"Jesus raises a ruckus"

The thud of bull hooves rumbles across the square. Swirls of dust rise into the air. Sheep bleat, doves flap their wings, and traders yell. "Stop turning my Father's house into a marketplace!" He screams. The Prince of Peace is raising a ruckus.

He wields the cords and flips the tables (Matthew 21:12); the crowds part like the Red Sea. Mothers clutch their crying children. A cage overturns and doves fly free, an offering sent heavenward by a whip-swinging Savior.

Sometimes we get Jesus wrong. We think of a soft, serene Savior ("the poor baby awakes"), a meek and mild Nazarene ("no crying he makes"), and we forget that some in Jesus' time thought He was John the Baptist or Elijah returned from death (Mark 8:28). The Son of God wasn't thought of as some gentle guru of love, peace, and harmony. He was likened to a wild, thunderous, locust-eating prophet.

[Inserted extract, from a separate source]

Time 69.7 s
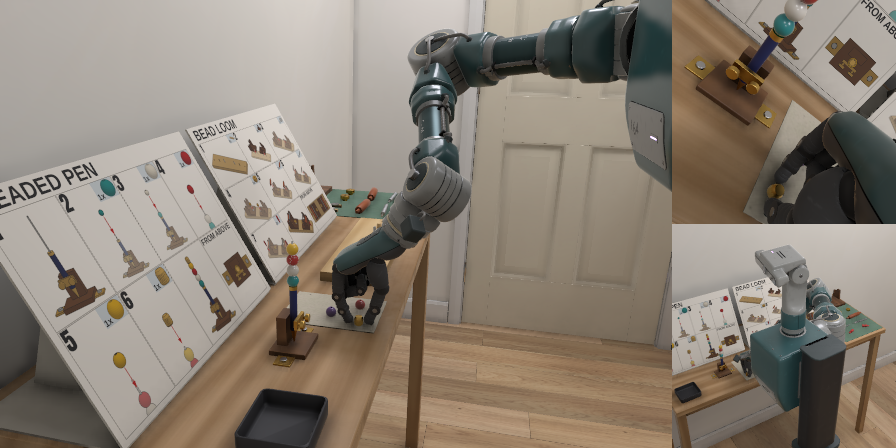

Surely Jesus was a teacher of love. His clearing of the Temple was no anti-business protest. The traders had set up shop in the Temple's Outer Court, the only place where women and God-fearing Gentiles could worship. That act disrespected both God and worshiper; Jesus' response was a passionate portrayal of love for both. And surely Jesus was a prophet of peace, teaching the turning of cheeks and the loving of enemies. But that didn't negate His wrathful confronting of error. As Dorothy Sayers has said, "Whatever His peace was, it was not the peace of an amiable indifference."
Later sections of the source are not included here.